はじめに
ローカルの SQL Server だけで「DWHっぽい」データモデルを触ってみたいときに、さっと使えるサンプルがあると便利です。(たまに、Microsoft Fabric の Lakehouse や Warehouse を検証するときに、SQL Server からデータベースをコピーしたいとき、これらのダミーデータがあると良いかもしれませんね)
ここでは、以下のようなミニ DWH を一括で作る SQL スクリプトを遊んでみようと思います。
- データベース:
SalesStarDW - スキーマ:典型的な スター・スキーマ
- 日付ディメンション(
DimDate) - 顧客ディメンション(
DimCustomer) - 商品ディメンション(
DimProduct) - 店舗ディメンション(
DimStore) - 営業ディメンション(
DimSalesperson) - 売上ファクト(
FactSales、計算列SalesAmount付き)
- 日付ディメンション(
- データ:
- 日付:2020-01-01〜2024-12-31
- 各ディメンション:30件ずつ
- ファクト:ランダムに 1,000 行生成
前半:概要と簡単な遊び方
後半:スクリプト全文
という構成にしています。
何が作られるか(ざっくり解説)
ディメンションテーブル
-
DimDate-
DateValue(自然キー)、DayOfWeekName、MonthName、CalendarYear、IsWeekendなど - 日付分析(年・月・曜日・平日/週末)がしやすい構造
-
-
DimCustomer-
CustomerSegment(Retail / SMB / Enterprise) -
City、Country、SignupDate、IsActiveなど
-
-
DimProduct-
Brand、Category、SubCategory -
UnitPrice(標準単価)、IsActive
-
-
DimStore-
StoreType(Retail / Outlet / Online) -
City、Region、Country、OpenDate、IsActive
-
-
DimSalesperson-
Title(Sales Rep / Senior Sales Rep / Sales Manager) -
Region、HireDate、IsActive
-
ファクトテーブル
FactSales は、典型的な売上ファクトテーブルです。
- 外部キー:
DateKey、CustomerKey、ProductKey、StoreKey、SalespersonKey - 明細情報:
OrderNumber、OrderLineNumber、Quantity、UnitPrice、DiscountAmount - 計算列:
SalesAmount(Quantity * UnitPrice - DiscountAmount)

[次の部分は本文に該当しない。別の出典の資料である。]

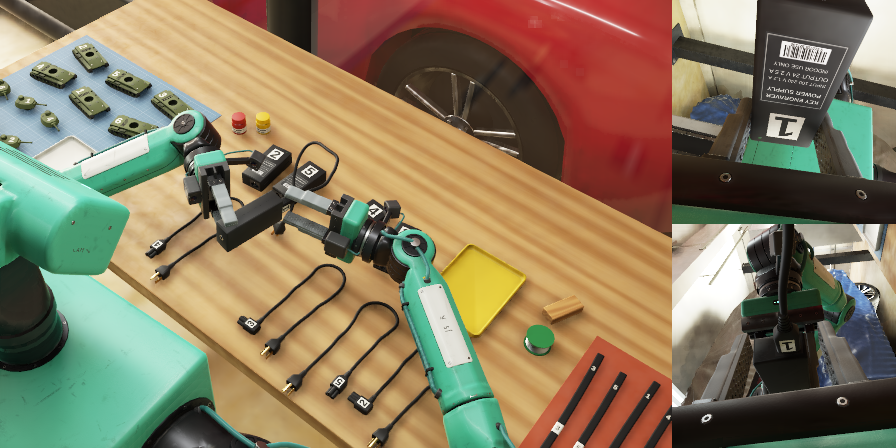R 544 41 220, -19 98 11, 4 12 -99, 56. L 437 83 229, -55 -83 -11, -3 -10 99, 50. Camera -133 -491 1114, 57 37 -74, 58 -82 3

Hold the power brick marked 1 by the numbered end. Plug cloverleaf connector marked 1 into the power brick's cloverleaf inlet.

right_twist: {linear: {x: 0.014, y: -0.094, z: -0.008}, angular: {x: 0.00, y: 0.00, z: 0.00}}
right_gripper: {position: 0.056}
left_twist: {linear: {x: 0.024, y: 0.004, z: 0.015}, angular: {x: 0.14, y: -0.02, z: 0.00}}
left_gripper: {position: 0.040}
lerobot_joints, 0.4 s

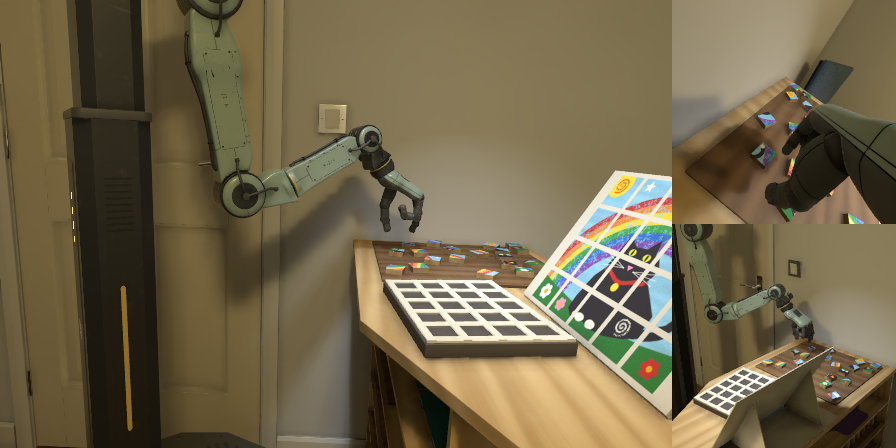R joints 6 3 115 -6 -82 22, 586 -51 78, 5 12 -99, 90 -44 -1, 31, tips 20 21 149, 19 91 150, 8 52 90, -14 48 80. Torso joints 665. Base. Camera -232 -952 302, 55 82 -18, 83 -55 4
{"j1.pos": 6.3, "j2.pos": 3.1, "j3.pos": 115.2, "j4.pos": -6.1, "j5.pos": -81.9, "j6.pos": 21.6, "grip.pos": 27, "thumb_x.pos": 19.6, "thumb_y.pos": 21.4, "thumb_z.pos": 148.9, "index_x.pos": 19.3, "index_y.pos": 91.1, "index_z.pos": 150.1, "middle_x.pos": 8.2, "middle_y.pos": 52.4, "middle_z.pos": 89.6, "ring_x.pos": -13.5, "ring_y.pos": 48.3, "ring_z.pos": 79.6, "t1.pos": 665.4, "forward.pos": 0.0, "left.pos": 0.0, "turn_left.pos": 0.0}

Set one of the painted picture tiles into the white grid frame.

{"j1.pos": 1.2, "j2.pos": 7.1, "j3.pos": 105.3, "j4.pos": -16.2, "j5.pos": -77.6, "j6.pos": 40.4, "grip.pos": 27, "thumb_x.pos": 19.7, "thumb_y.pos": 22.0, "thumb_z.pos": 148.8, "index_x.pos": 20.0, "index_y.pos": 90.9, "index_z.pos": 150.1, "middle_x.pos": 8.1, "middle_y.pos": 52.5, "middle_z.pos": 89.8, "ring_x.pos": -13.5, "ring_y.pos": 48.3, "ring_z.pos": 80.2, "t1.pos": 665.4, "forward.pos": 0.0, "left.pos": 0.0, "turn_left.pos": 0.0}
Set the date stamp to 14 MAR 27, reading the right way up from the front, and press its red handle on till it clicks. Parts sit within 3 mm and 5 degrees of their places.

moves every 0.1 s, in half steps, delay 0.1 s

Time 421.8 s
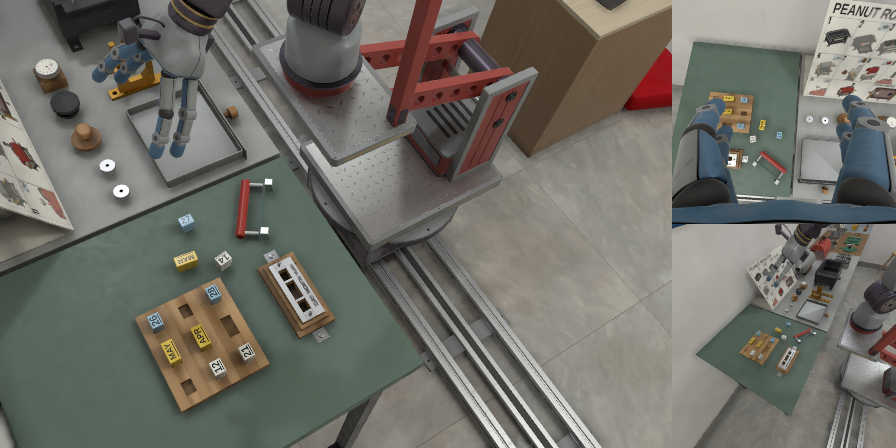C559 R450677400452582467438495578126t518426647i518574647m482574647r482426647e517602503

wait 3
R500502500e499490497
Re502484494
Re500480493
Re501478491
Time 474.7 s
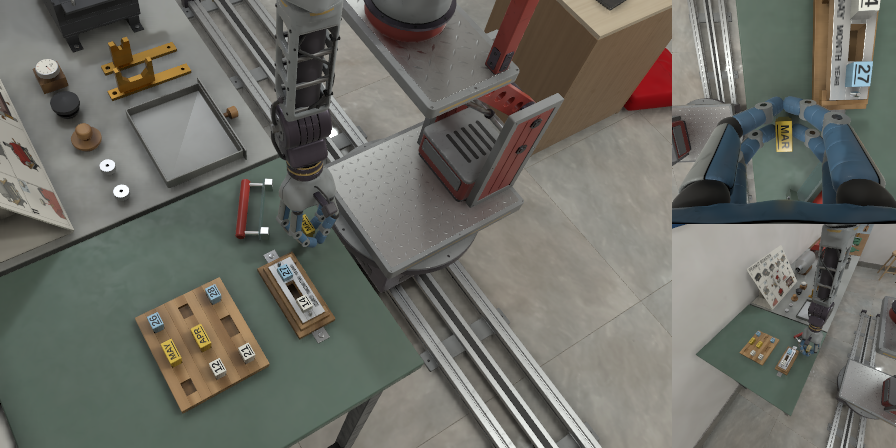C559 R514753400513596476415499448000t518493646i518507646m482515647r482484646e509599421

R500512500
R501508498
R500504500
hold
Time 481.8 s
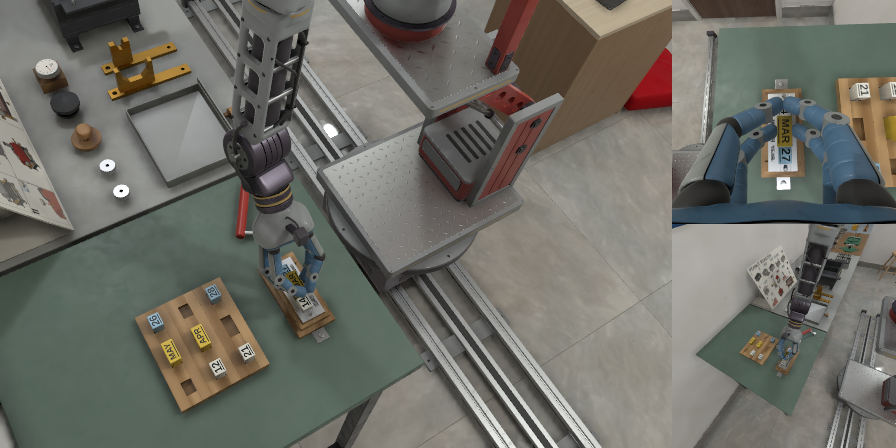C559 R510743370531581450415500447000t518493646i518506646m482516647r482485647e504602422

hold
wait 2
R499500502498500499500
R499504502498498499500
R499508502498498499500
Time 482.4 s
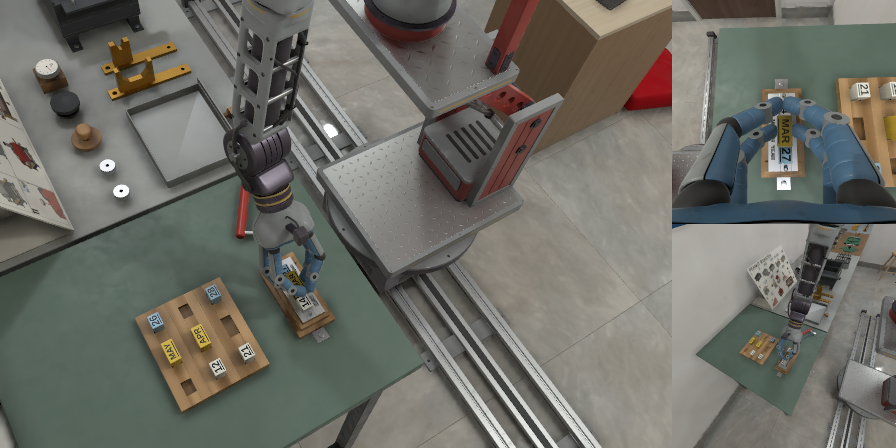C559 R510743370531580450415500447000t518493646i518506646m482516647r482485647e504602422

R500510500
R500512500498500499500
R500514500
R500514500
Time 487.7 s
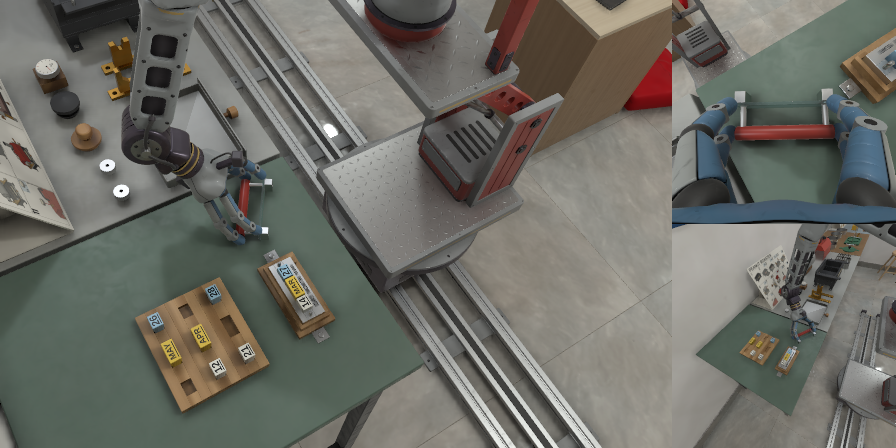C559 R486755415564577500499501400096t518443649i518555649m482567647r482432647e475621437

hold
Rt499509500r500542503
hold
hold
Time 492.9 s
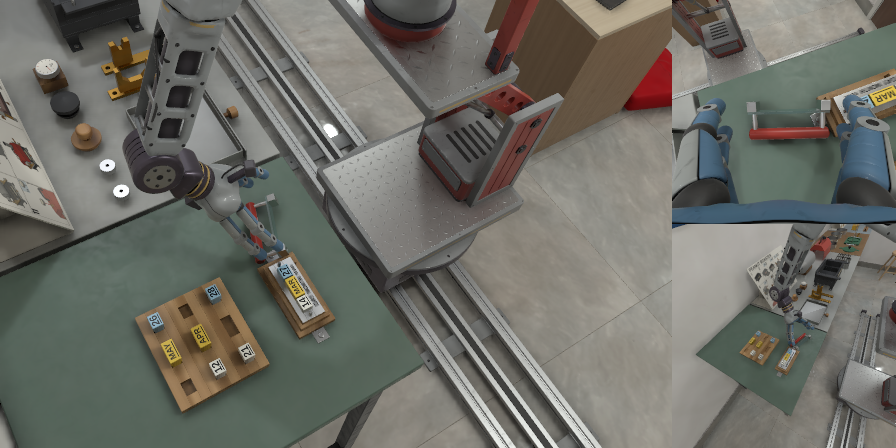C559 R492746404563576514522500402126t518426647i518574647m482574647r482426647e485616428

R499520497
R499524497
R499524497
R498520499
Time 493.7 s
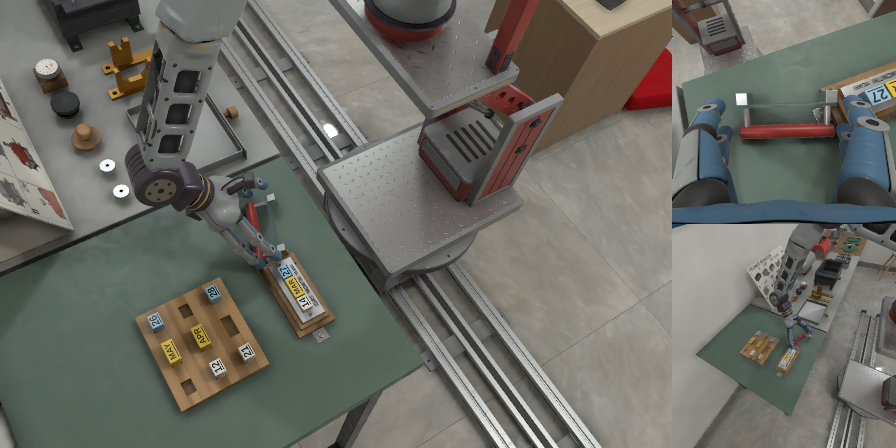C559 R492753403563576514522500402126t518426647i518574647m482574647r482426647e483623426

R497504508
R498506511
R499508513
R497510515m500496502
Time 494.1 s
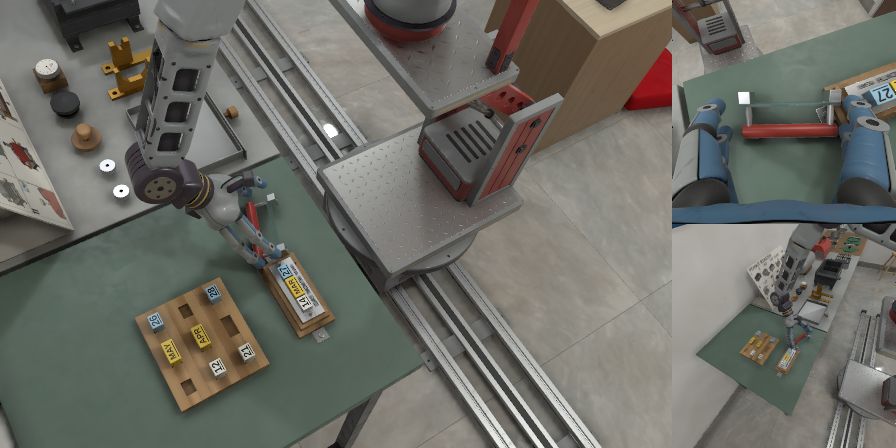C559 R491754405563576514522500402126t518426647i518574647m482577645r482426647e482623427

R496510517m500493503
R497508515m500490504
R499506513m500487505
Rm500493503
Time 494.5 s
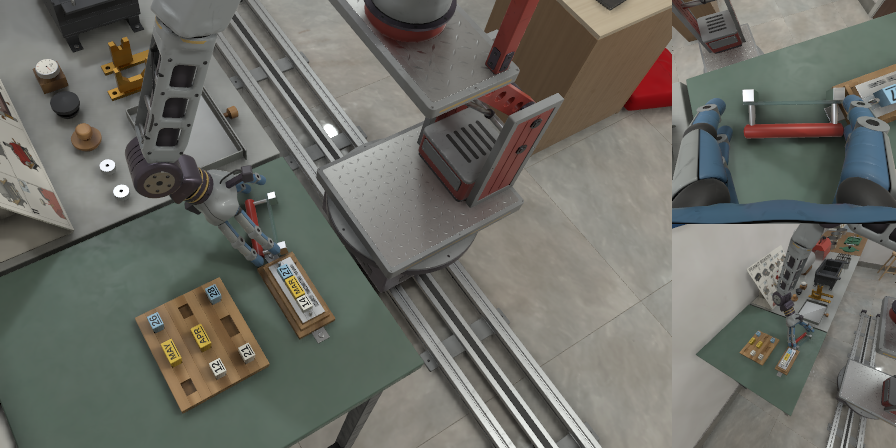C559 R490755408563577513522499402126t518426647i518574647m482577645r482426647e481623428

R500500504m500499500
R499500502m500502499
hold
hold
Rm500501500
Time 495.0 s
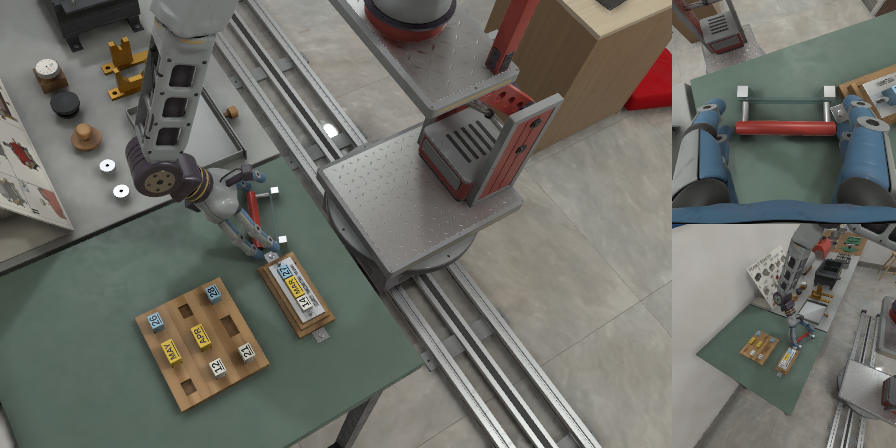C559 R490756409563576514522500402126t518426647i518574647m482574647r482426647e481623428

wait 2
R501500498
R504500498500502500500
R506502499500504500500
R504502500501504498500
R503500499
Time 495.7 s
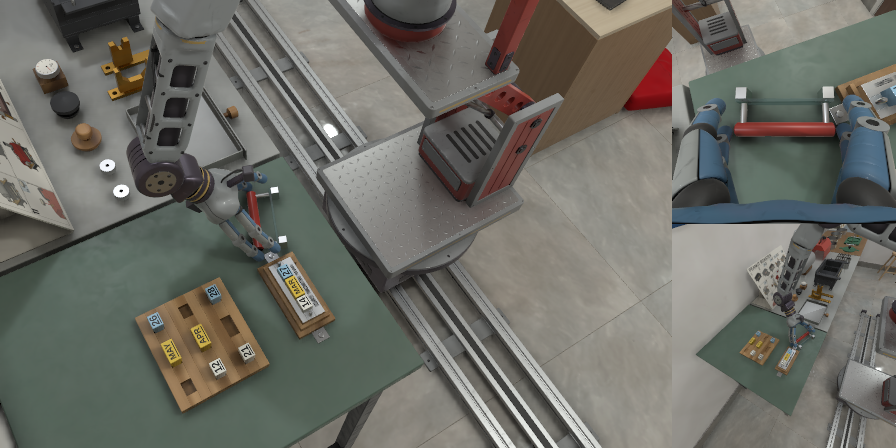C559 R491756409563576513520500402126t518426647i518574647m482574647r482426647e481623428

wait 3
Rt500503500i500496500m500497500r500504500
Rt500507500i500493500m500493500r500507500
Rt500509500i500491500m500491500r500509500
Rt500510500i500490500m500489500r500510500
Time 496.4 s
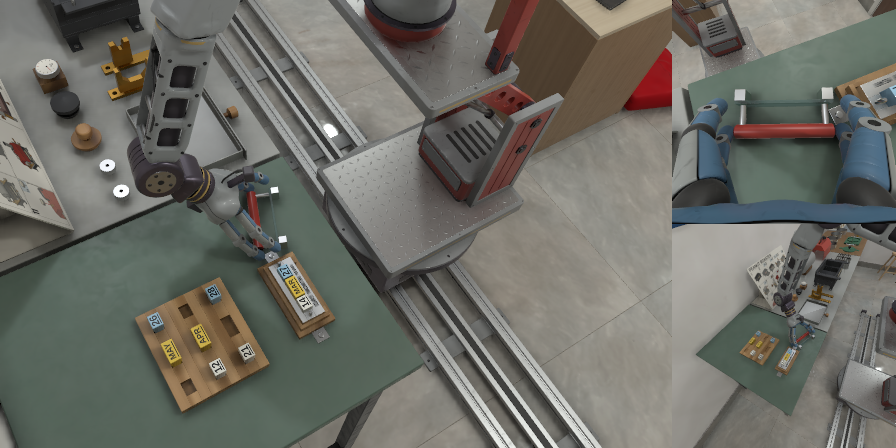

計算列 SalesAmount は PERSISTED なので、クエリ時に毎回式を書かなくてもそのまま合計を取ることができます。
どうやって遊ぶか(最低限のステップ)
1. スクリプトを実行する
SQL Server Management Studio (SSMS) や Azure Data Studio などで、後半の「サンプル SQL コード全体」をそのまま実行します。
-
SalesStarDWデータベースが作成される - 既存のテーブルがあれば DROP される
- ディメンションとファクトが作成され、データが投入される
2. 行数の確認
本当に 1,000 行入っているか確認します。
USE SalesStarDW;
GO
SELECT COUNT(*) AS FactSalesRowCount
FROM dbo.FactSales;
3. 売上明細のサンプルを確認
ディメンションを JOIN して、どんなデータが入っているか簡単に確認します。
SELECT TOP 5
f.SalesKey,
d.DateValue,
c.FullName AS CustomerName,
p.ProductName,
st.StoreName,
sp.FullName AS SalespersonName,
f.Quantity,
f.UnitPrice,
f.DiscountAmount,
f.SalesAmount
FROM dbo.FactSales f
JOIN dbo.DimDate d ON f.DateKey = d.DateKey
JOIN dbo.DimCustomer c ON f.CustomerKey = c.CustomerKey
JOIN dbo.DimProduct p ON f.ProductKey = p.ProductKey
JOIN dbo.DimStore st ON f.StoreKey = st.StoreKey
JOIN dbo.DimSalesperson sp ON f.SalespersonKey = sp.SalespersonKey;
4. 年別・国別の売上を集計してみる
簡単な集計クエリで、スター・スキーマの感覚を掴めます。
SELECT
d.CalendarYear,
st.Country,
SUM(f.SalesAmount) AS TotalSales,
COUNT(*) AS LineCount
FROM dbo.FactSales f
JOIN dbo.DimDate d ON f.DateKey = d.DateKey
JOIN dbo.DimStore st ON f.StoreKey = st.StoreKey
GROUP BY d.CalendarYear, st.Country
ORDER BY d.CalendarYear, st.Country;
実行例
サンプル SQL コード全体
以下が、今回利用しているスクリプト全文です。
そのまま貼り付けて実行すれば、SalesStarDW ミニ DWH が作成されます。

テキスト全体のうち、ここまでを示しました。